Copyright © 2011 by Chris R. Glaser. All rights reserved.
Jesus described a fig tree that had borne no fruit for three years, and the owner wants it cut down. “Why should it be wasting the soil?” the owner questions the gardener. But the gardener patiently replies, “Let it alone for one more year, until I dig around it and put manure on it. If it bears fruit next year, well and good; but if not, you can cut it down.”
The subtext is what will happen to a spiritual community that does not produce fruit. Yet Jesus offered hope for its redemption. The owner is ready to cut the tree down, but the gardener says, let me put a little more manure on it and give it another year. This is a story about being given another chance, another opportunity—in this case, to bear fruit.
I love the relationship of manure to fruit in this story. Too many Christians have a high propensity for manure and a great tolerance of manure. We prefer to speak of bearing fruit, but it’s important to remember the manure we plow through just to be in church on Sunday mornings.
There is a Buddhist story of a monk who went from monastery to monastery, trying to find the right one for him. He would spend six months at one, then pick up his bag and leave. He spent three months at another, then pack his bag and leave. A year at still another, then pick up his bag and leave. Observing this over time, one monk said to another, “His bag long ago got dipped in manure and he carries it wherever he goes, thinking the smell of manure is coming from the monastery he’s visiting rather than from his own baggage!”
Many of us are carrying religious baggage that long ago got dipped in manure, and we smell it whenever we even think of church. If we don’t give up altogether, this is what makes us hungry for progressive theology and thirsty for an inclusive spiritual community. The manure from our past bears fruit in those of us who have had it with bad theology and damning rhetoric. We still get a whiff of it from time to time, sometimes in a scripture or a hymn or a sermon, sometimes in a conversation or an e-mail or a meeting, but we try to counter it with the aromas of opening blossoms and ripening fruit.

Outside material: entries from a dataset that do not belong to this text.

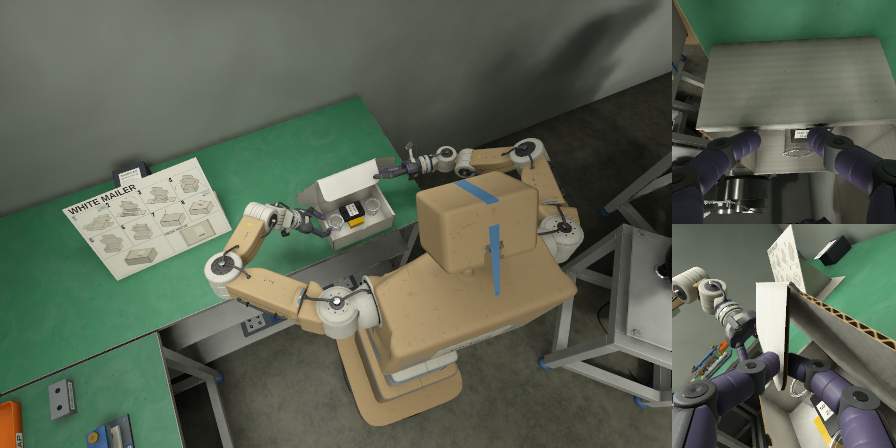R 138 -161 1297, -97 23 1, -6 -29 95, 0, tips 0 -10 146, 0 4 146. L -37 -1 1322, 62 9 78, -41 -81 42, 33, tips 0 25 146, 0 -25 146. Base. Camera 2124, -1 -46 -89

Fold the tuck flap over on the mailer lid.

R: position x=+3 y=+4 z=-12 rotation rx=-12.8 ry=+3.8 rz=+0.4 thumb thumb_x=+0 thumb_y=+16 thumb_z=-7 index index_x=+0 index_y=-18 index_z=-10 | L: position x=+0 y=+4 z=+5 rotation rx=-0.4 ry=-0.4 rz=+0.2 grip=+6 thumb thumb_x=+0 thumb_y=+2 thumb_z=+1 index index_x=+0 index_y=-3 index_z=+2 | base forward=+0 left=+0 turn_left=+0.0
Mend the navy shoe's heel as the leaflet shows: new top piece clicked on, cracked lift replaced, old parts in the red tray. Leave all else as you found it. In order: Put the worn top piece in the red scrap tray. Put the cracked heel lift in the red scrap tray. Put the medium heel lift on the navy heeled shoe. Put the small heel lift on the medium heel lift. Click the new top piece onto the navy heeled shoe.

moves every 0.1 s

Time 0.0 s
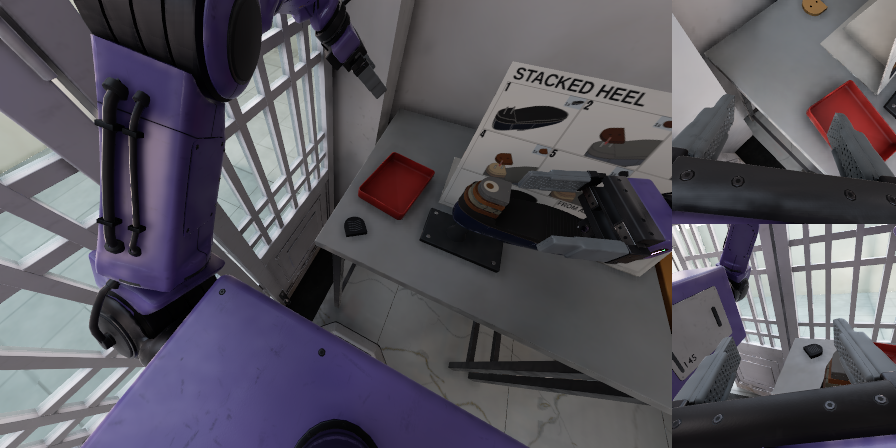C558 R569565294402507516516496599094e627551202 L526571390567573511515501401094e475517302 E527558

Speaking to a conference of clergy, William Sloane Coffin said that ministers are like manure—effective when spread out in the field, but when heaped together, a little overwhelming. All Christians are ministers, and heaped together, we can be a little overwhelming!

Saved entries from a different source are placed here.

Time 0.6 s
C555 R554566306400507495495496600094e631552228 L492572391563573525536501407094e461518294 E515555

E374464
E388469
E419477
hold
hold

But if we indeed remember and act as if each of us is a minister—that is, a prophetic voice, a pastoral ear, a “wounded healer,” and a priestly actor, we will reach those who need to know about this thing we call progressive Christianity. Encouraging us is this parable of the fig tree, this parable of another chance, this parable of redemption, this parable of using the manure we’ve been given to bear fruit.